Minggu, 20 Mei 2018

TATAKRAMA DALAM BAHASA SUNDA


Banyak yang enggan berbahasa Sunda dengan alasan takut salah, sekalipun ia orang Sunda dan mengerti bahasa Sunda. Rasa takut ini salah satunya karena dalam “undak usuk” ( tata bahasa ) Sunda, ada aturan yang menyangkut “tatakrama”. Yaitu tingkatan bahasa. Tingkatan bahasa ini sering dirasa susah, dan kemudian dianggap tidak praktis. Bahkan ada yang mengatakannya feodal. Mengapa orang Sunda membuat tingkatan bahasa ?

Sebenarnya , tingkatan bahasa ini menunjukkan “sifat santun”. Sama seperti bahasa daerah lainnya, misalnya bahasa Jawa. Sifat santun ini mungkin kurang kelihatan dalam bahasa Indonesia. Coba perhatikan contoh kalimat berikut ini :

1.      Ayah tidur di kursi
2.      Saya tidur di kursi
3.      Kucing tidur di kursi.

Ketiga kalimat itu predikatnya sama, yaitu “tidur”. Tidak tampak rasa santun, baik ayah, saya dan kucing sama menggunakan kata “tidur”. Dalam bahasa Sunda tidak demikian. Akan tampak perbedaan seperti pada kalimat berikut ini :

1.      Pun bapa kulem dina korsi
2.      Kuring sare dina korsi
3.      Ucing hees dina korsi.

 Predikat pada kalimat 1 : kulem, pada kalimat 2 : sare, pada kalimat 3 : hees. Ini menunjukkan “derajat” ayah ( pun bapa ) lebih tinggi dari saya ( kuring ). Sementara “derajat” saya lebih tinggi dari kucing ( ucing ). Jadi satu kata “tidur” dalam bahasa Indonesia, mempunyai tiga tingkatan dalam bahasa Sunda, yaitu :
Kulem bahasa halus, sare bahasa  menengah, hees bahasa kasar.

Penggunaan atau pemakaian bahasa halus ( Sunda : basa lemes ) dimaksudkan untuk menghormati lawan bicara. Misalnya orang tua, atau siapa saja yang perlu dihormati, termasuk anak-anak. Adapun bahasa menengah atau dianggap standar ( Sunda : basa wanoh / loma ) digunakan untuk komunikasi dengan orang yang dianggap akrab. Sedangkan bahasa kasar ( Sunda : basa kasar ) hanya dikenakan untuk binatang.

Perlu disadari bahwa penggunaan tingkatan bahasa oleh seseorang, akan memberikan efek psikologis kepada lawan bicara, dan secara tidak langsung akan menunjukan pula “pribadi” orang yang mengucapkannya.
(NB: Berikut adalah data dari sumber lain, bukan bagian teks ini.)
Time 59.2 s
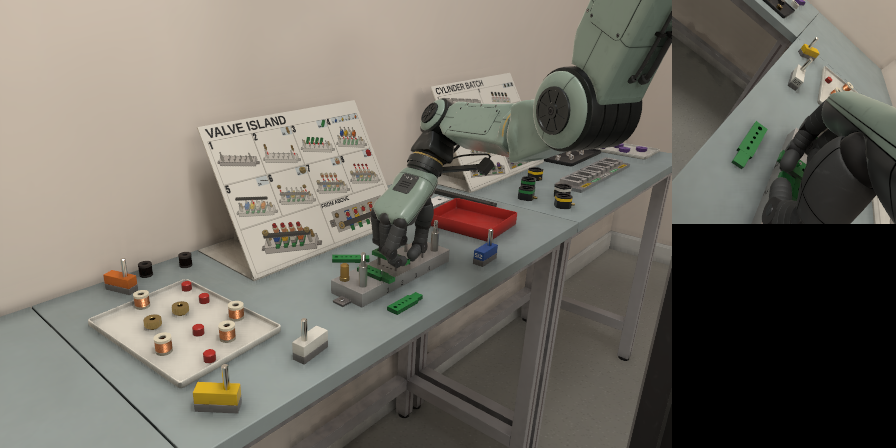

Misalnya :

1.      Anda bicara dengan bahasa menengah / standar kepada tamu yang baru dijumpai. Boleh jadi tamu itu akan merasa tidak dihormati. Terlebih kalau menggunakan bahasa kasar, mungkin tamu tersinggung dan memunculkan rasa tidak enak. Ini otomatis memberikan image jelek kepada Anda. Sehingga Anda bisa saja disebut “ jelema belegug “ artinya  orang yang tidak tahu sopan santun. 

2.      Anda menggunakan bahasa halus kepada siapa pun. Ucapan Anda akan terasa menyenangkan, karena terkesan  Anda menghormati lawan bicara. Hal ini sekaligus menunjukkan bahwa Anda mempunyai kepribadian baik.